Friday, April 29, 2022
SALT LAKE CITY – On June 19, the feast of Corpus Christi, the “three-year popular revival of devotion and belief in the real presence of Jesus in the Eucharist” called by the United States Conference of Catholic Bishops will begin . The bishops “believe that God wants to see a movement of Catholics across the United States healed, converted, formed and unified by an encounter with Jesus in the Eucharist – and sent on a mission ‘for the life of the world,’” says the National Eucharistic Revival website.
The effort will be highlighted by a National Eucharistic Congress in Indianapolis in July 2024, when approximately 100,000 Catholics are expected “to gather in Indianapolis for a once-in-a-lifetime pilgrimage to the ‘source and pinnacle’ of our Catholic faith,” states the website, referring to the Dogmatic Constitution on the Church’s description of the Eucharistic Sacrifice as “the source and summit of all Christian life.” (Lumen gentium 11)
The first year of this Eucharistic revival is devoted to events at the diocesan level. The second year will be dedicated to the parish level, and the months from July 17, 2024 to Pentecost 2025 will be “the year of going out on mission”.
In the Diocese of Salt Lake City, Bishop Oscar A. Solis will preside over a liturgy of effort on June 19, the feast of Corpus Christi.
The Eucharist “is what we already do; this is what we are – the Church as Eucharist in the JPII sense,” acknowledged Father Christopher Gray, parish priest of St. Mary of the Assumption Parish in Park City, which is spearheading the revival. diocesan eucharist. “But it’s also an opportunity to focus on that and be united as a local Church…to love the Eucharist.”
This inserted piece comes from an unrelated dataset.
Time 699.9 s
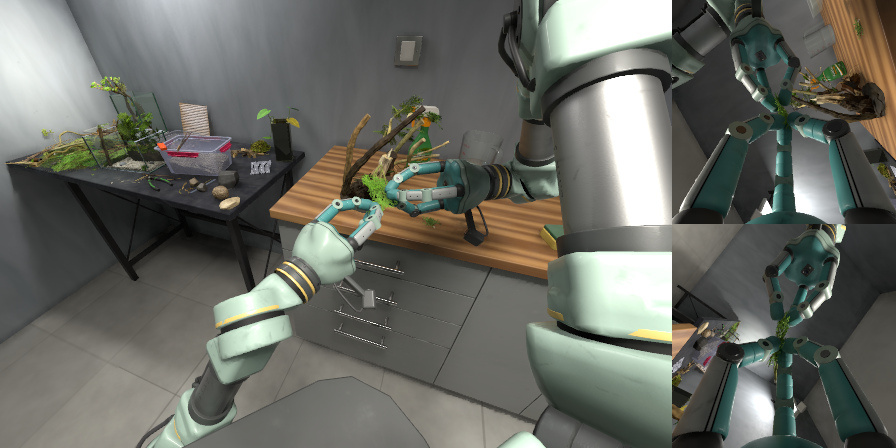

Focusing on the Eucharist will give Catholics the chance to understand how “the faithful can allow faith to change us,” the father said. Gray said. “Ultimately, our faith is meaningful insofar as we allow Christ to conform us, and one of the ways this happens in a very important, primary, and sacramental way is the Eucharist, received with great frequency – weekly, for example – and a life which must be increasingly consistent with it.
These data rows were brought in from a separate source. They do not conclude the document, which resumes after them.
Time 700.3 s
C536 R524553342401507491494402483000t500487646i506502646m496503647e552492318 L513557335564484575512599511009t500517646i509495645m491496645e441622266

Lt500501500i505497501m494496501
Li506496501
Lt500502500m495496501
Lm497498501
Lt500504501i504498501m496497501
Or, as the Third Eucharistic Prayer says, “until Christ is formed in you,” Fr. Gray added.
The prayer references Galatians 4:19, “Until Christ be formed in you”, which is translated in the prayer as “may become one body, one spirit in Christ”.
Among the diocesan initiatives will be four-minute liturgical reflections on the Eucharist prepared by the Diocesan Office of Worship and read during weekend masses. These reflections, which will begin in the fall, will also be published in the pages of this journal and posted on the diocesan website.
Similar to the national effort, the diocesan effort will culminate in a diocesan-wide celebration on July 9, 2023 at the Mountain America Expo Center in Sandy. All Catholics in the diocese are encouraged to attend this gathering in person, but it will also be livestreamed. Transportation to the event will be provided by the churches of the diocese.
The objective of the rally will be a mass. However, the one-day event will include devotions such as music provided by various groups from across the diocese and speakers brought in for the event.
After the rally, local parishes will be encouraged to deepen their Eucharistic life with services such as Eucharistic adoration or nights of prayer, or charitable acts that can be done for Eucharistic revival.
“Insofar as we are a Eucharistic people – and this is a universal thing – there are different ways of manifesting it,” the father said. Gray said. “In my understanding of the Eucharist, material charity is absolutely important; it is inseparable.
The emphasis on the Eucharist can help Catholics rediscover and revive their faith, not only in the parish but also in the diocese, at home, in their hearts, “as the bishop mentioned to many times coming out of the pandemic,” the father said. Gray said.